Registrar ocorrência ajuda na prevenção 
  
A Secretaria da Segurança Pública (SSP) de São Paulo se manifestou sobre o clima de insegurança que envolve a comunidade escolar da unidade de ensino Professora Beathriz Caixeiro Del Cistia. Por meio da Secretaria, a Polícia Civil de Sorocaba informa que o 8º Distrito Policial da cidade registrou uma ocorrência de roubo na rua citada nos últimos dez dias e investiga o caso. O órgão ressalta a importância do registro do Boletim de Ocorrência para a investigação e responsabilização dos autores de crimes, o que possibilita ainda o correto planejamento de rondas preventivas. Os roubos e furtos podem ser registrados em qualquer DP da cidade e também na internet pela delegacia eletrônica.

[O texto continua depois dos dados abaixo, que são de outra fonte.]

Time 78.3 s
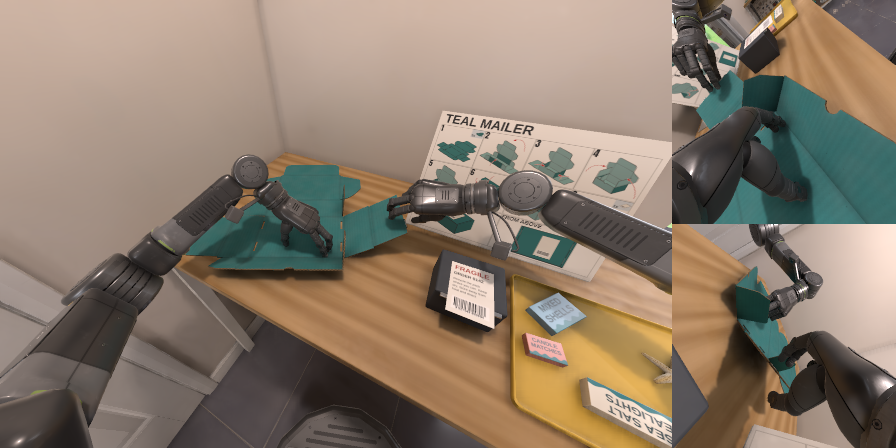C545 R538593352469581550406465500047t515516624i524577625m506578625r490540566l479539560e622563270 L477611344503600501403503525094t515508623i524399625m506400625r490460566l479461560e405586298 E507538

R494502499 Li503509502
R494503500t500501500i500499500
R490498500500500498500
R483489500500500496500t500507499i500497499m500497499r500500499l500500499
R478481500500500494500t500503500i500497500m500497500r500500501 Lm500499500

A população também pode usar o Disque-denúncia pelo telefone 181, sem a necessidade de identificação. 
  
Polícia Militar 
  
No âmbito da Polícia Militar de São Paulo, a Secretaria da Segurança Pública informa que “a Polícia Militar, em respeito ao cidadão, realiza o policiamento no entorno das escolas buscando combater o crime e proteger as pessoas”. 
Conforme a Secretaria, o direcionamento do policiamento preventivo é realizado de acordo com os registros criminais, através de boletim de ocorrência, “os quais servem para medir a incidência criminal nas localidades e assim distribuir racionalmente as patrulhas escolares, bem como outros programas de policiamento, caso haja necessidade”.  

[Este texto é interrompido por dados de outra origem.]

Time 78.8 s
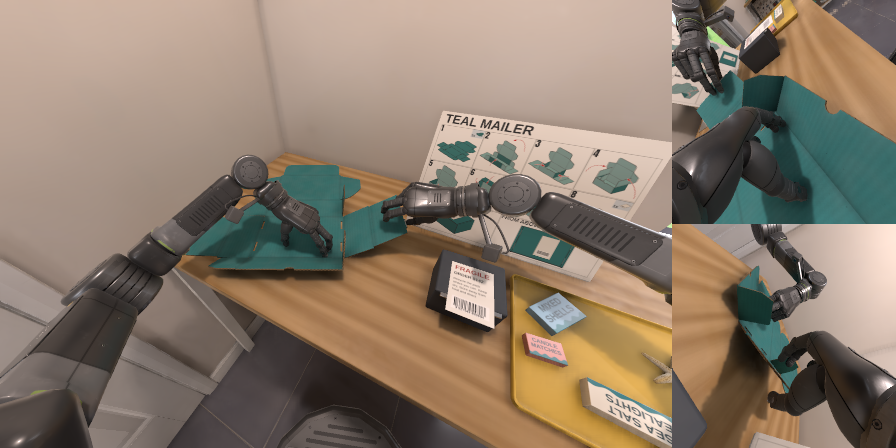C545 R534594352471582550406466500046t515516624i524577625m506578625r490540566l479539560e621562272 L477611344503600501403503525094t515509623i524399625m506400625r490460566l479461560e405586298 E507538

Dentro desse policiamento, explica a Secretaria, são realizadas abordagens a pessoas em atitudes suspeitas, ou outras ações da polícia, conforme o caso.  
Como medidas de prevenção, a Secretaria orienta aos alunos que não permaneçam por muito tempo em frente à escola; que procurem chegar próximo ao horário de entrada; enquanto aguardam o horário de entrada não ostentem aparelhos celulares, ou objetos de valor; e caso forem para a escola a pé, evitem passar por locais ermos, sem iluminação, e ainda que procurem se deslocar em grupos. 
As adjacências da Escola Estadual Professora Beathris Caixeiro Del Cistia, diz a nota enviada pela Secretaria, “é prioridade de patrulhamento das viaturas responsáveis pelo policiamento da área, bem como alvo de planejamento de ações policiais”.